The final sample included 129,938 patient entry events in the planned admissions. The Extreme Gradient Boosting (XGB) model achieved the best performance in binary classification for predicting an LoS of 7 days or longer, with an AUROC of 0.891 (95% CI 0.887-0.894) and an AUPRC of 0.819 (95% CI 0.813-0.826) on the internal test set. The Light Gradient Boosting (LGB) model performed the best in the multiclassification for predicting an LoS of 3 days or more, with an AUROC of 0.901 (95% CI 0.898-0.904) and an AUPRC of 0.770 (95% CI 0.762-0.779). The most important features contributing to the models were the operation performed, frequency of previous outpatient visits, patient admission department, age, and day of admission. The RF model showed robust performance in the external validation set, achieving an AUROC of 0.804 (95% CI 0.802-0.807).

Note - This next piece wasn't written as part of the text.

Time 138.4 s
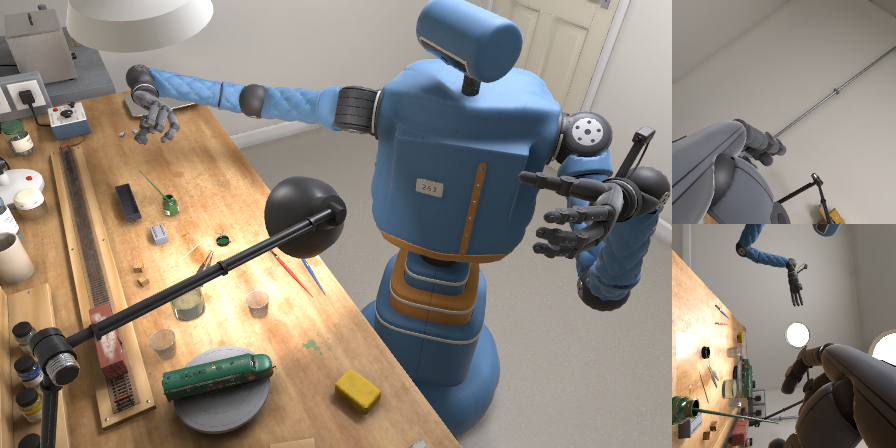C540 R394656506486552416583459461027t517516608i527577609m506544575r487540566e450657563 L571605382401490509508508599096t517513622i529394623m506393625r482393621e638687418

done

The use of the OMOP CDM in predicting hospital LoS for planned admissions demonstrates promising predictive capabilities for stays of varying durations. It underscores the advantage of standardized data in achieving reproducible results. This approach should serve as a model for enhancing operational efficiency and patient care coordination across health care settings.

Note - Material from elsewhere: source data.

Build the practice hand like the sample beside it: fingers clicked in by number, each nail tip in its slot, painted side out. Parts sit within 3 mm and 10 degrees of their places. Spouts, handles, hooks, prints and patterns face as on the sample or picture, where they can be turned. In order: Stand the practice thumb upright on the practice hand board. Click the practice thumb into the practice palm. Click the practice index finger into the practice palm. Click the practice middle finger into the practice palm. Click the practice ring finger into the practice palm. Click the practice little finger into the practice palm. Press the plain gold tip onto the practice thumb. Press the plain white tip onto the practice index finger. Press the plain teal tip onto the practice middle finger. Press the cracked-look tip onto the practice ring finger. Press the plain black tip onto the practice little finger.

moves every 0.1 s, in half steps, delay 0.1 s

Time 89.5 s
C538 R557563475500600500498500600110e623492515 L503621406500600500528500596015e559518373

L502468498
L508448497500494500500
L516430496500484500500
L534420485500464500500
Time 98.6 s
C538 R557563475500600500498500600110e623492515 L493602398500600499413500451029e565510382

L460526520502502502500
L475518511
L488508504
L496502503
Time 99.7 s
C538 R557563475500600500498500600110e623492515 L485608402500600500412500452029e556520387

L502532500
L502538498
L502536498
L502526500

准确预测医院住院时间(LoS)有助于实现资源的有效管理。当应用于普通人群时,传统的LoS 预测模型由于其有限的协变量和非标准化数据,其可重复性有限。
本研究旨在利用 Observational Medical Outcomes Partnership 通用数据模型(OMOP CDM)开发和验证一种基于机器学习(ML)的计划入院患者的 LoS 预测模型。
回顾性患者水平预测模型使用来自韩国首尔国立大学盆唐医院(SNUBH)的电子健康记录(EHR)数据,这些数据已转换为 OMOP CDM(版本 5.3)。研究包括 2016 年 1 月至 2020 年 12 月期间的 137437 例住院病例。分析中包括来自患者、疾病发生、药物、观察、测量、程序和就诊发生表的协变量。为了进行特征选择,我们在逻辑回归中应用了 Lasso 正则化。主要结局是 LOS 为 7 天或更长,次要结局是 LOS 为 3 天或更长。使用 6 种 ML 算法开发预测模型,训练集和测试集的比例为 7:3。根据受试者工作特征曲线下面积(AUROC)和精度-召回曲线下面积(AUPRC)评估每个模型的性能。Shapley Additive Explanations(SHAP)分析衡量特征的重要性,而校准图评估预测模型的可靠性。在独立机构首尔国立大学医院进行了开发模型的外部验证。
最终样本包括计划入院的 129938 例患者入院事件。在预测 7 天或更长的 LOS 的二进制分类中,极端梯度提升(XGB)模型的表现最佳,内部测试集的 AUROC 为 0.891(95%CI 0.887-0.894),AUPRC 为 0.819(95%CI 0.813-0.826)。在预测 3 天或更长的 LOS 的多类分类中,Light Gradient Boosting(LGB)模型的表现最佳,AUROC 为 0.901(95%CI 0.898-0.904),AUPRC 为 0.770(95%CI 0.762-0.779)。对模型贡献最大的特征是手术、门诊就诊频率、患者入院科室、年龄和入院日。RF 模型在外部验证集中表现稳健,AUROC 为 0.804(95%CI 0.802-0.807)。
使用 OMOP CDM 预测计划入院患者的医院 LOS 显示出对不同持续时间的住院具有有前景的预测能力。这突显了标准化数据在实现可重复结果方面的优势。这种方法应该成为提高医疗保健环境中运营效率和患者护理协调的典范。